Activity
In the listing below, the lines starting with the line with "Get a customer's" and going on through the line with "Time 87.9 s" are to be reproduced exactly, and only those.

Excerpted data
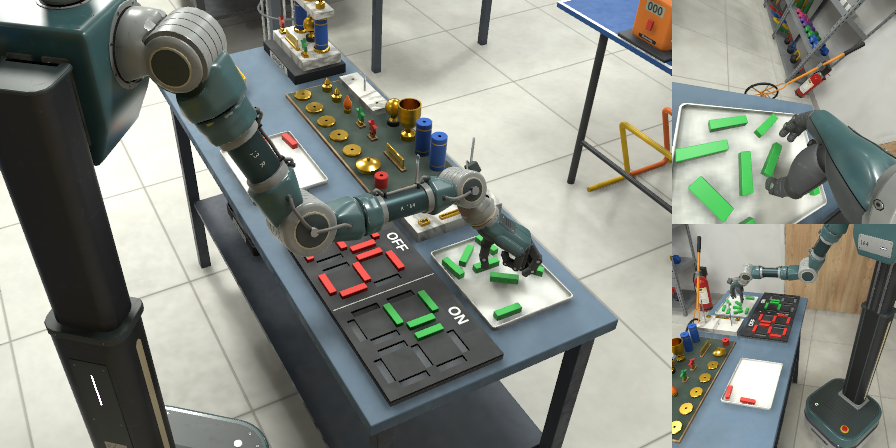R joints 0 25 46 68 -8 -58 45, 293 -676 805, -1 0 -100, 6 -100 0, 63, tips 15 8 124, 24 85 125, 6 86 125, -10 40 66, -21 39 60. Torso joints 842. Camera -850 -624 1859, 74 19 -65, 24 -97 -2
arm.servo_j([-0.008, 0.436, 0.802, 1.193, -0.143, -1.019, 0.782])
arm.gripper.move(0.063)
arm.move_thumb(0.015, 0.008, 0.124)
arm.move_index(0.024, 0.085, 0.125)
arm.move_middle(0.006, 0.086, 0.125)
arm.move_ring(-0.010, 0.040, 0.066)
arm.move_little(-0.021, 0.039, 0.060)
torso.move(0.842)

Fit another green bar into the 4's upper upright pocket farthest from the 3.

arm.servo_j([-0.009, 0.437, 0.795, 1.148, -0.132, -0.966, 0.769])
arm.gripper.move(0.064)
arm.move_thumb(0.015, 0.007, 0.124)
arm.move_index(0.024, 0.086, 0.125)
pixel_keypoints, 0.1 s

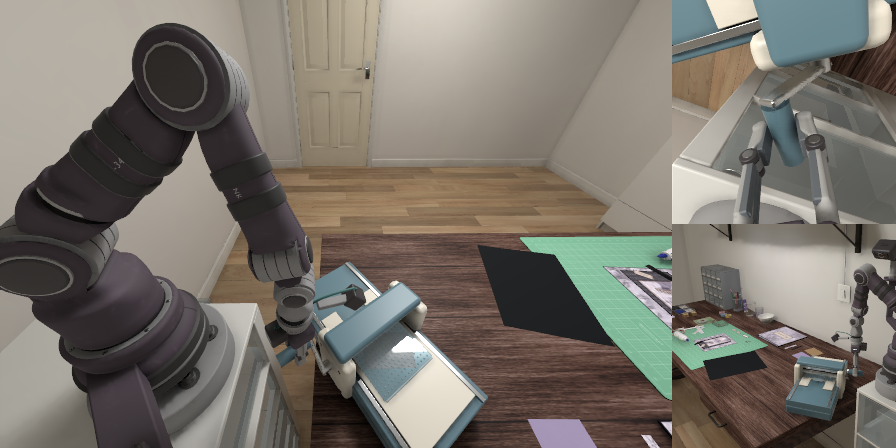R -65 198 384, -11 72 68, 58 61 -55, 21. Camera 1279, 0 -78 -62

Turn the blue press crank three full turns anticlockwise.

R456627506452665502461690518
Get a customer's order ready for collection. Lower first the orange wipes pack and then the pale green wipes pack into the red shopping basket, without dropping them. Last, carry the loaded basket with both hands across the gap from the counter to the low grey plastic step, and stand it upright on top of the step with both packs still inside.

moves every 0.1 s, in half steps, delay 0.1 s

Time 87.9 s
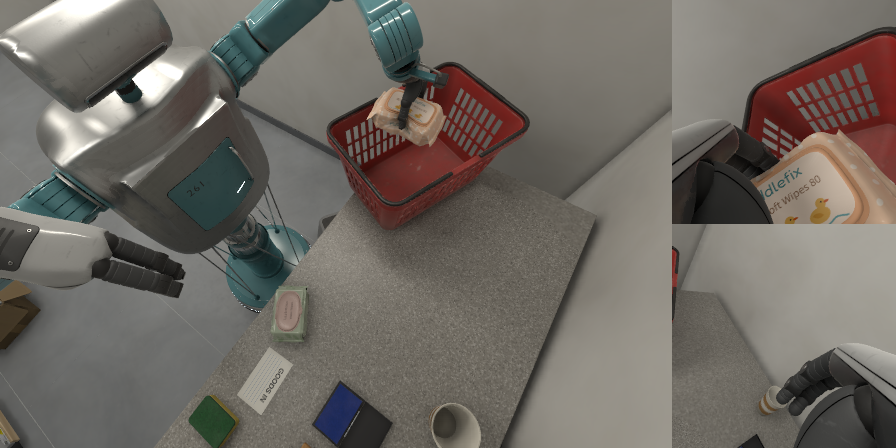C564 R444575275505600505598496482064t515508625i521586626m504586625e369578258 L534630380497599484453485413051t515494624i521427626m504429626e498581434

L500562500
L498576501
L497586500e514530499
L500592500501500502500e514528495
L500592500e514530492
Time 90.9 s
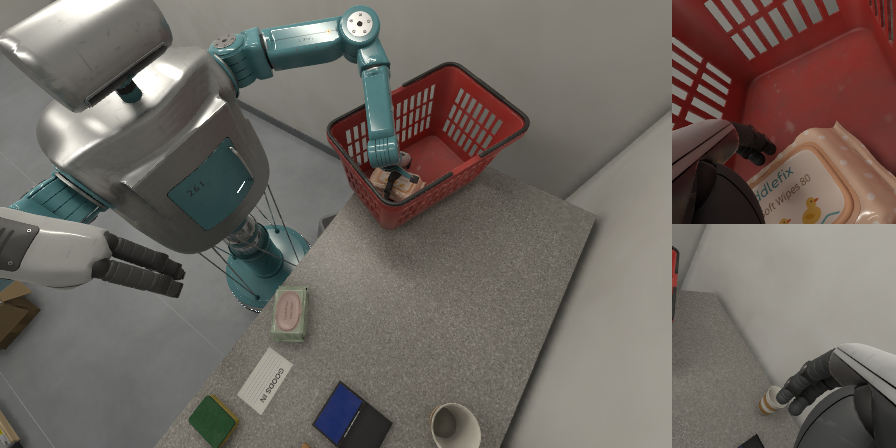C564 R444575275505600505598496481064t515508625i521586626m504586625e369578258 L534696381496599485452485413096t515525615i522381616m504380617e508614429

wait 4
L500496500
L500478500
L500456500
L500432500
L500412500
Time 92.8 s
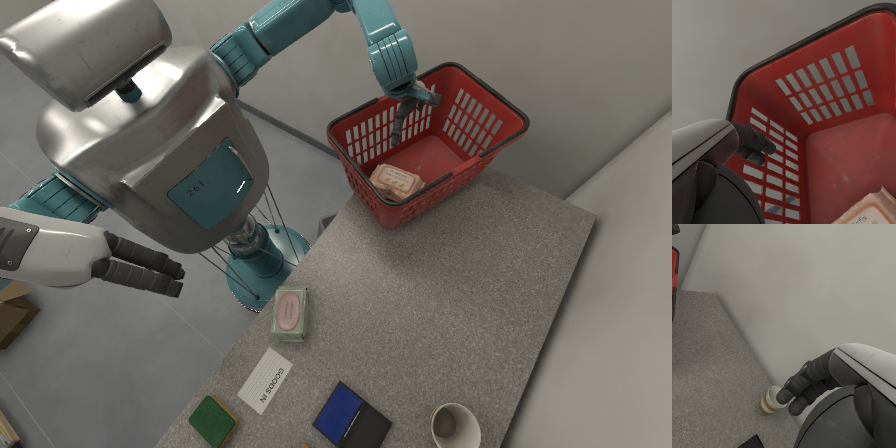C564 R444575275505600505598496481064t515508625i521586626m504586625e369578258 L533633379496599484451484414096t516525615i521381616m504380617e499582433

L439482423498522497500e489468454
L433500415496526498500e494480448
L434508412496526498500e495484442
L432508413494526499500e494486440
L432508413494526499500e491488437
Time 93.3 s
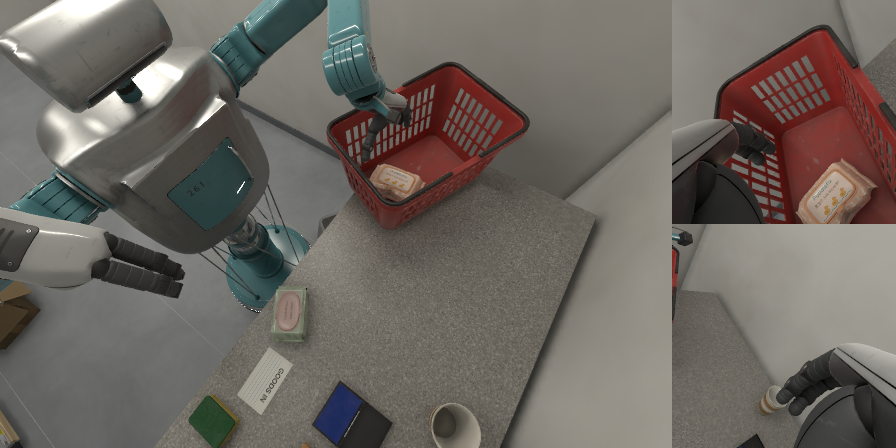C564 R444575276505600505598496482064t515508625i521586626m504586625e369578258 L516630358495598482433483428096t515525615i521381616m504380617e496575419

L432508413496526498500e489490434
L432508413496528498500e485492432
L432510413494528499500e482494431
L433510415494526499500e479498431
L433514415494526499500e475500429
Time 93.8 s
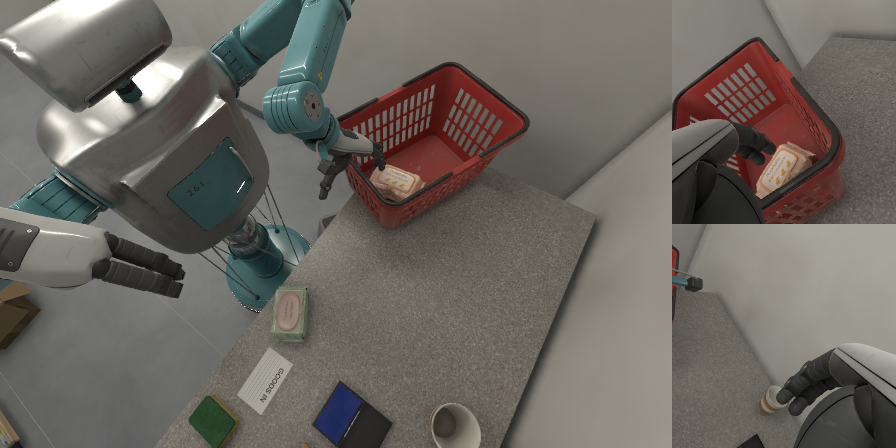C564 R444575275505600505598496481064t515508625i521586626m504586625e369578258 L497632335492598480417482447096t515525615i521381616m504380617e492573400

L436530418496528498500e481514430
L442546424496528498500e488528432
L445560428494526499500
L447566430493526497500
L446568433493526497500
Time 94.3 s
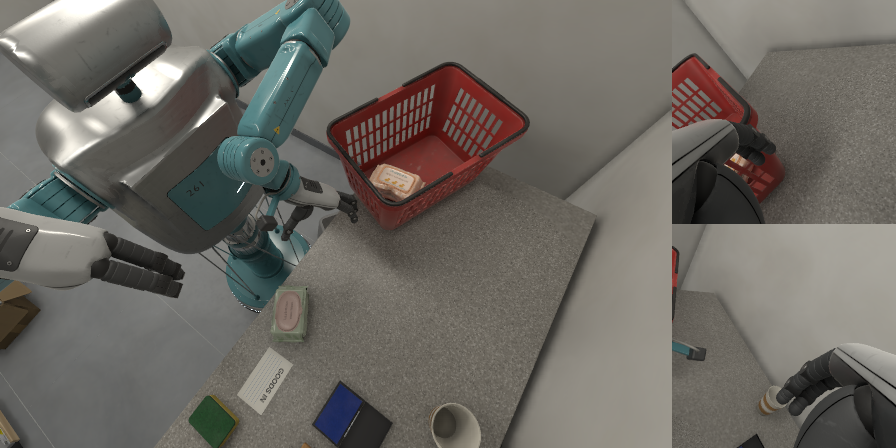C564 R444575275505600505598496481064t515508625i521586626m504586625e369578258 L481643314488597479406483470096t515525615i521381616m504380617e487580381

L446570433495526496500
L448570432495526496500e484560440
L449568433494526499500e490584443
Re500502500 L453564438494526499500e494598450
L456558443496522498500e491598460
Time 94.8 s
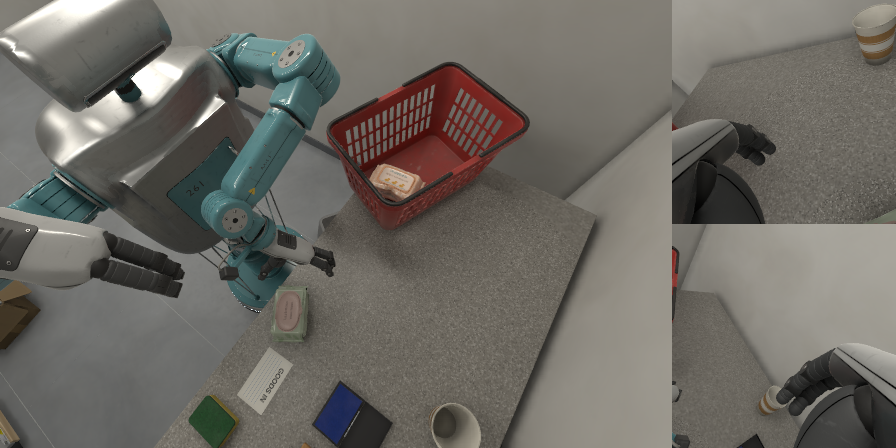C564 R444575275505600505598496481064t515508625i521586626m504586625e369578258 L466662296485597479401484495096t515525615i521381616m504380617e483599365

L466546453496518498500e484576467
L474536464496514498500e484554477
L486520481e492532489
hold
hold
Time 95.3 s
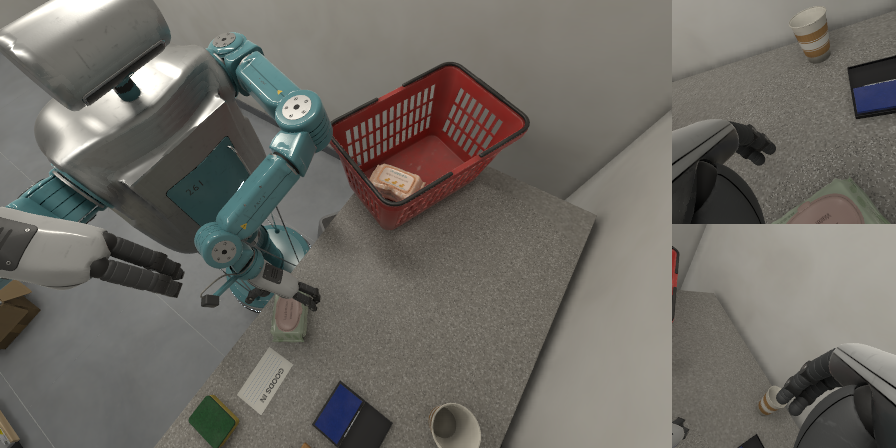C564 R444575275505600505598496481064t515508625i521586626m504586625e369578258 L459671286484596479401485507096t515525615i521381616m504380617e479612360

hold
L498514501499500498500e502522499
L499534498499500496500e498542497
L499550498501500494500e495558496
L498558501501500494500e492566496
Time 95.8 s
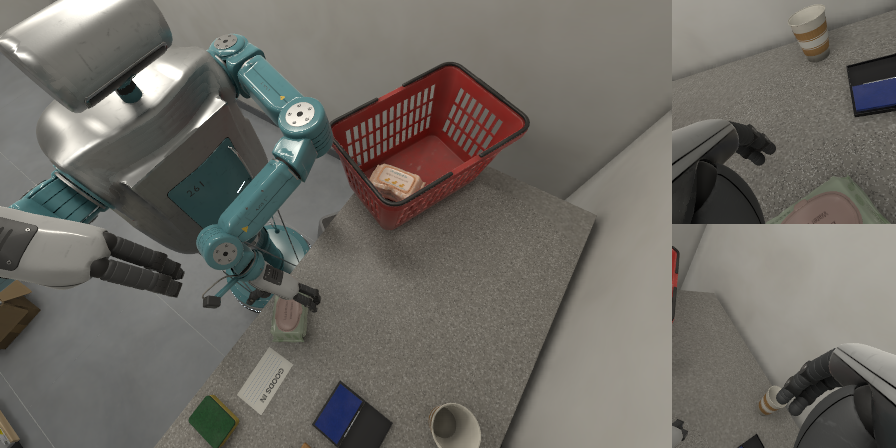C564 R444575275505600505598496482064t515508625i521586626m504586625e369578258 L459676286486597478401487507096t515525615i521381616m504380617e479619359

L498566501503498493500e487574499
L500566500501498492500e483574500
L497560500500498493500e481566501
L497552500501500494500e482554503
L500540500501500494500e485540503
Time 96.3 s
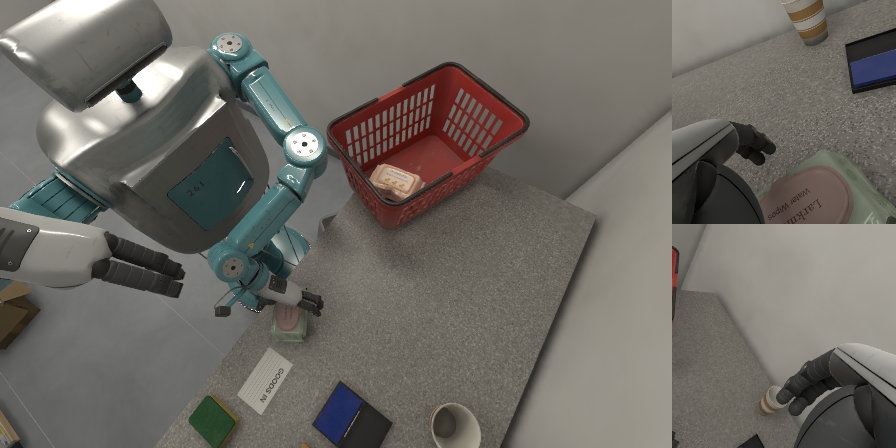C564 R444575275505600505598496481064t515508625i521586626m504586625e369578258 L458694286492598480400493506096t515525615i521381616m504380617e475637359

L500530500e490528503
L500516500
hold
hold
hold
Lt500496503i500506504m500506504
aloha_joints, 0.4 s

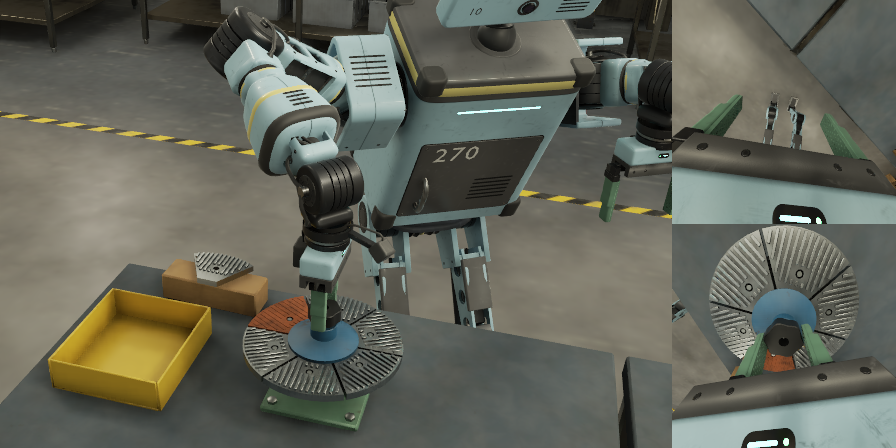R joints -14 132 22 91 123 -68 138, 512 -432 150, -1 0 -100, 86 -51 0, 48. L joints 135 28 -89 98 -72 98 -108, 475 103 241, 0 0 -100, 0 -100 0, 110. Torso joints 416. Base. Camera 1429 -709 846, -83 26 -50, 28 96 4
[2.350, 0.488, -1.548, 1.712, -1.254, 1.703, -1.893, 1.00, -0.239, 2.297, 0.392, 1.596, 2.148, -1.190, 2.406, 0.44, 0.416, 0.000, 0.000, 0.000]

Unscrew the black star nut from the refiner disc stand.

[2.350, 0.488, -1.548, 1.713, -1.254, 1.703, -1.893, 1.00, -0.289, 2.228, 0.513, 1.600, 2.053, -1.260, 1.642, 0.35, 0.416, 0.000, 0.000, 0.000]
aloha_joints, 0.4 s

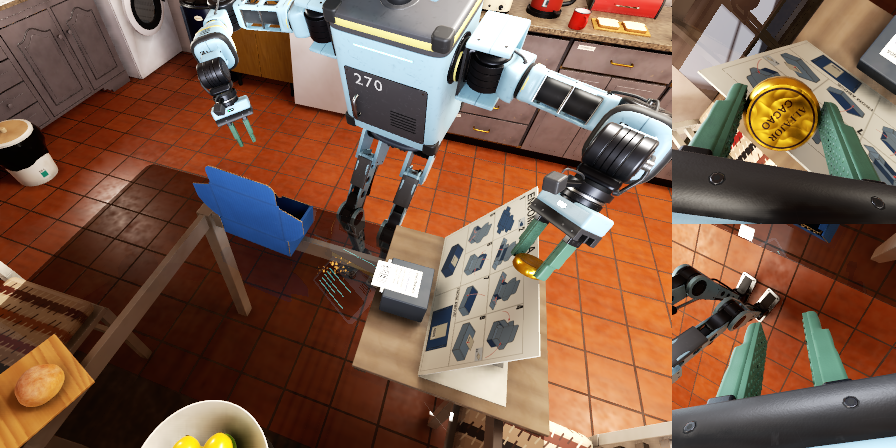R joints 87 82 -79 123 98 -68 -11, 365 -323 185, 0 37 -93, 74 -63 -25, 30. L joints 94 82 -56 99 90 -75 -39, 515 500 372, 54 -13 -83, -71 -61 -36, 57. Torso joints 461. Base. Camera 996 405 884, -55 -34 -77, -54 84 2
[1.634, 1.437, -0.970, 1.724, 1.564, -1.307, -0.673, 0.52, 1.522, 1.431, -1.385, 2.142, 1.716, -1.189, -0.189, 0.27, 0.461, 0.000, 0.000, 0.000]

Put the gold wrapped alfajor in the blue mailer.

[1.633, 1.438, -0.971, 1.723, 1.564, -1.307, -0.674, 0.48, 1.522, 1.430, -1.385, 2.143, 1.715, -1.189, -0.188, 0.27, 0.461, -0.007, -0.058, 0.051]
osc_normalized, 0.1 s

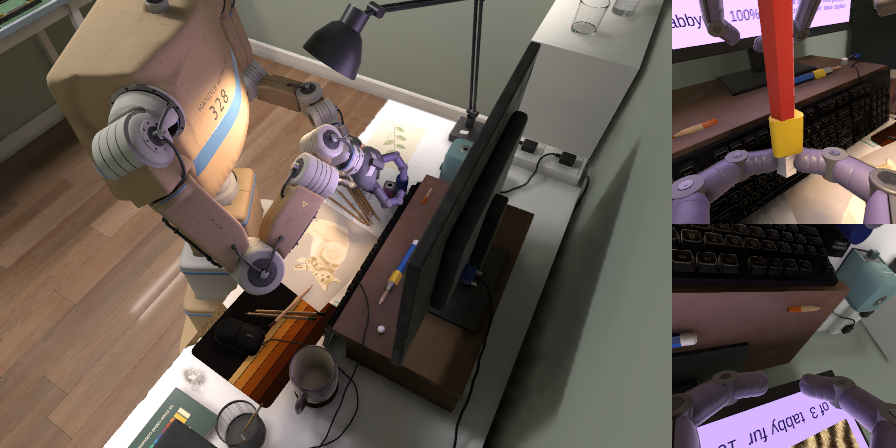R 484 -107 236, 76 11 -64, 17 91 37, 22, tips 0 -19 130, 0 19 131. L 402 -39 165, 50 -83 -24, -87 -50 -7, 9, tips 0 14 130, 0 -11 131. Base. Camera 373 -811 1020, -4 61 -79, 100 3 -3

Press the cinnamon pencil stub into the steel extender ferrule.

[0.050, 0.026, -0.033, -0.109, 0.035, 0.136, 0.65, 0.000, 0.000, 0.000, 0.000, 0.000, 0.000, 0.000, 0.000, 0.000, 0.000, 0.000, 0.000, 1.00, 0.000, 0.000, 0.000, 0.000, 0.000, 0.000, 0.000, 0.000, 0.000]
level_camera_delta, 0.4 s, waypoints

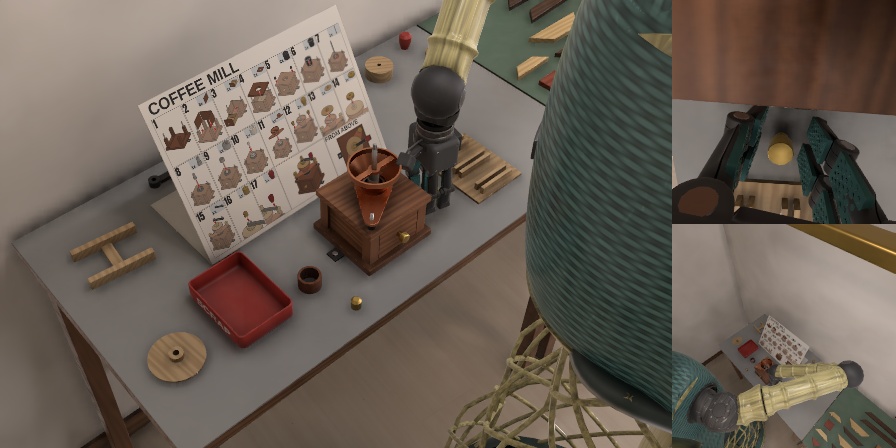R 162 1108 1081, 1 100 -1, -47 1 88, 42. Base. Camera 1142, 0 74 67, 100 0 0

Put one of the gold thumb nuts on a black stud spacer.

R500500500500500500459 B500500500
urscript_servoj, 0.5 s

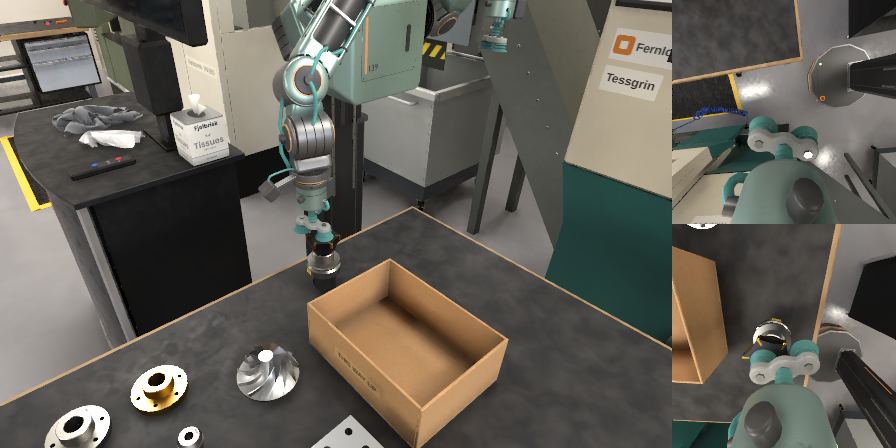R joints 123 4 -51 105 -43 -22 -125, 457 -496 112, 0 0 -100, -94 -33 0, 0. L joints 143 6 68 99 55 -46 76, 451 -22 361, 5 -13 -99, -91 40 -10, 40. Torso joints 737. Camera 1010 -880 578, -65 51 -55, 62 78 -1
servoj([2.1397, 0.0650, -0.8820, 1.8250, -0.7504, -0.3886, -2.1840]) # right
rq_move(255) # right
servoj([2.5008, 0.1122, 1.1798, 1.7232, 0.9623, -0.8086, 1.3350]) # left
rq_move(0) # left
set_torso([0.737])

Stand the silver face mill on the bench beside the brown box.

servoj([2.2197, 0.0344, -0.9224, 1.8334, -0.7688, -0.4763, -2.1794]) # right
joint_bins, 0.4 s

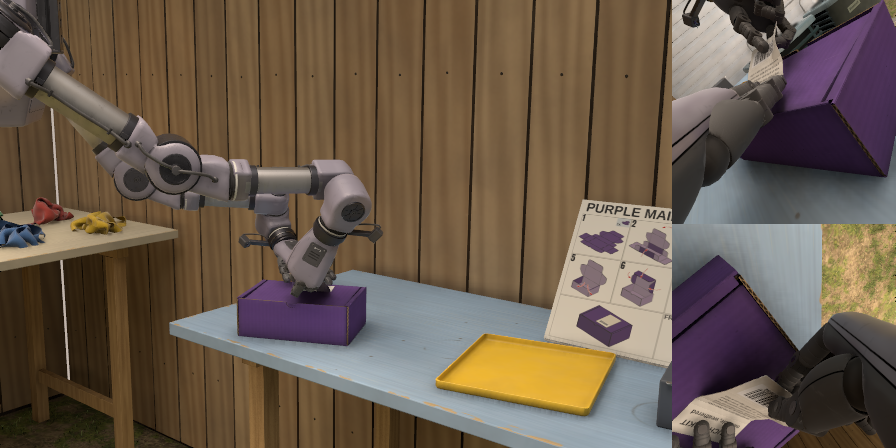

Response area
Get a customer's order ready for collection. Lower first the orange wipes pack and then the pale green wipes pack into the red shopping basket, without dropping them. Last, carry the loaded basket with both hands across the gap from the counter to the low grey plastic step, and stand it upright on top of the step with both packs still inside.

moves every 0.1 s, in half steps, delay 0.1 s

Time 87.9 s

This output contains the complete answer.